11 de mayo de 2016

TU GUIÑO

La derrota puede más que el entusiasmo. La realidad más que los sueños. No caven en la mano todos los caramelos del bote.
El gorrión exaltado no para de piar y dar pasadas en el callejón. Alarma. Al fondo, la sombra da un salto y muestra el porqué. Un gurriato cansado camina a nivel de calle buscando cobijo, mientras sus progenitores sufren la peligrosidad. Dejar de ser presa fácil. Volar ya. Salvarse.
El terror hace retroceder. Pero no, cumplida está su función y arranca otra etapa. Saltó del nido, no va a regresar a su amparo. Recular somete a la familia a unos pesados barrotes.
Solamente cave empujar las alas con más empeño. Hacerte fuerte. Vencer el miedo.

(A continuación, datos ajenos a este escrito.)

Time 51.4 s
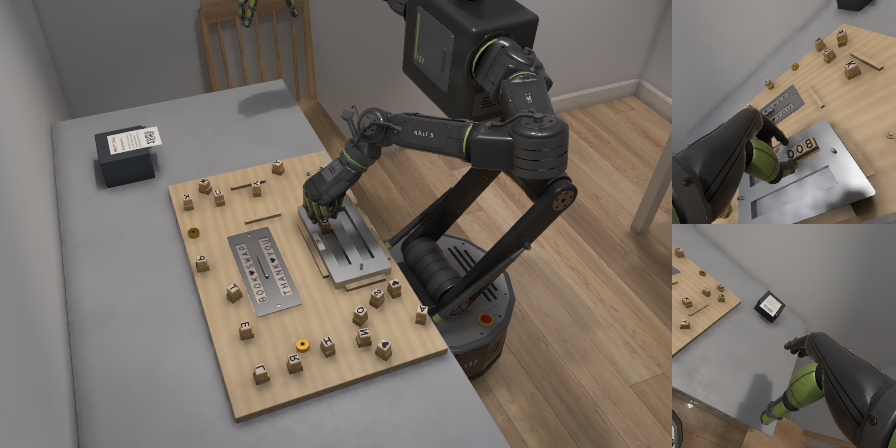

Como tú ahora, como este pajarillo, como yo en otro tiempo. Aprendes, siempre aprendes. Exploras como planear más alto y más veloz. Bajar a la tristeza del cimiento de los miedos, solo, es el paso para volver a tomar impulso y rizar los giros más increíbles, los más difíciles.
Asustas cuando dices que te gusto más que otros amaneceres. Haces de mi piel tu libro en blanco. De mi excitación tu catecismo. Aparto la responsabilidad que administramos, sueño el deseo que jamás enganchó mi vida o la tuya. Un latido brusco, dibuja, con la leve llamada de tus labios. Mi descaro para encontrarte y bordarte sin temer consecuencias. Las veces que mire tus piernas debajo de tu falda. O sonría imaginando tu boca rosada encendiéndose tan cerca. Nunca ocurre. El futuro pasaría factura. No pagamos la culpa malvada, sí la inocencia de abortar el intento.
Aumenta la oscuridad de nuestra distancia. Crece con la paciencia que la humedad convierte el acero en herrumbre de desguace. Apenas frena en el momento que
 levantamos la miradas para entender que el sol no entiende de corazones, ni la luna de desgarros. Y te pienso necesitada, pero invicta entre otros brazos.
Eres la razón. Tu corazón sigue encendido. Añora las brasas que lo calientan y el calor compartido que alimenta su pasión. Esta noche, lo posible, no se descubre. Mañana, tal vez. La mecha que prende tan vigorosa debe ser otra.